Voting. The holders of the Series H preferred stock have 50 votes per share of Series H preferred stock held. The holders of Series H preferred stock vote together with the holders of the outstanding shares of all other capital stock of the Company, and not as a separate class, series or voting group.

 

Redemption and Call Rights. The Series H preferred stock have no redemption or call rights.

 

Conversion.
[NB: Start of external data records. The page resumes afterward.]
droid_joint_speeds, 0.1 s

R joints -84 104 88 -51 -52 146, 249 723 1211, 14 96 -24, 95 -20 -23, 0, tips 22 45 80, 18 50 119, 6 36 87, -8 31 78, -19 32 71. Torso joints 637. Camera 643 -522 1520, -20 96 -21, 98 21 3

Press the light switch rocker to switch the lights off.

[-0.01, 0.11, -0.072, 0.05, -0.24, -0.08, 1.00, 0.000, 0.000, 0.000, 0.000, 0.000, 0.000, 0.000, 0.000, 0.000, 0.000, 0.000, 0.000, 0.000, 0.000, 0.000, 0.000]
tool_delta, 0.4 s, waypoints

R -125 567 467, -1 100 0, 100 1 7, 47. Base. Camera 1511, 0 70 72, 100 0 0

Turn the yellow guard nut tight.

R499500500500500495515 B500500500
Holders of Series H preferred stock have the following rights with respect to the conversion of Series H preferred stock into shares of the Company’s common stock:

 

● At any time after June 6, 2018, and upon notice provided by the holder to the Company, a holder shall have the right to convert, at face value per share, all or any portion of their Series H preferred stock into shares of the Company’s common stock on the basis of 50 shares of common stock for each share of Series H preferred stock so converted (the “Conversion Ratio”).

 

● If at any time after the date of issuance of the Series H preferred stock, in the event the Company shall (i) make or issue a dividend or other distribution payable in common stock (other than with respect to the Series H preferred stock); (ii) subdivide outstanding shares of common stock into a larger number of shares; or (iii) combine outstanding shares of common stock into a smaller number of shares, the Conversion Ratio shall be adjusted appropriately by the Company’s Board of Directors.

 

● If the common stock issuable upon the conversion of the Series H preferred stock shall be changed into the same or different number of shares of any class or classes of stock, whether by capital reorganization, reclassification or otherwise (other than a subdivision or combination of shares or stock dividend provided for elsewhere in the certificate of designations), then in each such event, the holder of each share of Series H preferred stock shall have the right thereafter to convert such share into the kind and amount of shares of stock and other securities and property receivable upon such capital reorganization, reclassification or other change by holders of the number of shares of common stock into which such shares of Series H preferred stock might have been converted immediately prior to such capital reorganization, reclassification or other change.

 

● In each case of an adjustment or readjustment of the conversion ratio, the Company, at its expense, will seek to furnish each holder of Series H preferred stock with a certificate, showing such adjustment or readjustment, and stating in detail the facts upon which such adjustment or readjustment is based.

 

● Promptly after the Company’s receipt of a conversion notice, and upon surrender of the Series H preferred stock certificate for cancellation, the Company shall deliver to the holder a certificate representing the number of the Company’s shares of common stock into which such Series H preferred stock is converted. No fractional shares shall be issued, and, in lieu of any such fractional securities, each holder of Series H preferred stock who will otherwise be entitled to a fraction of a share upon surrender shall receive the next highest whole share.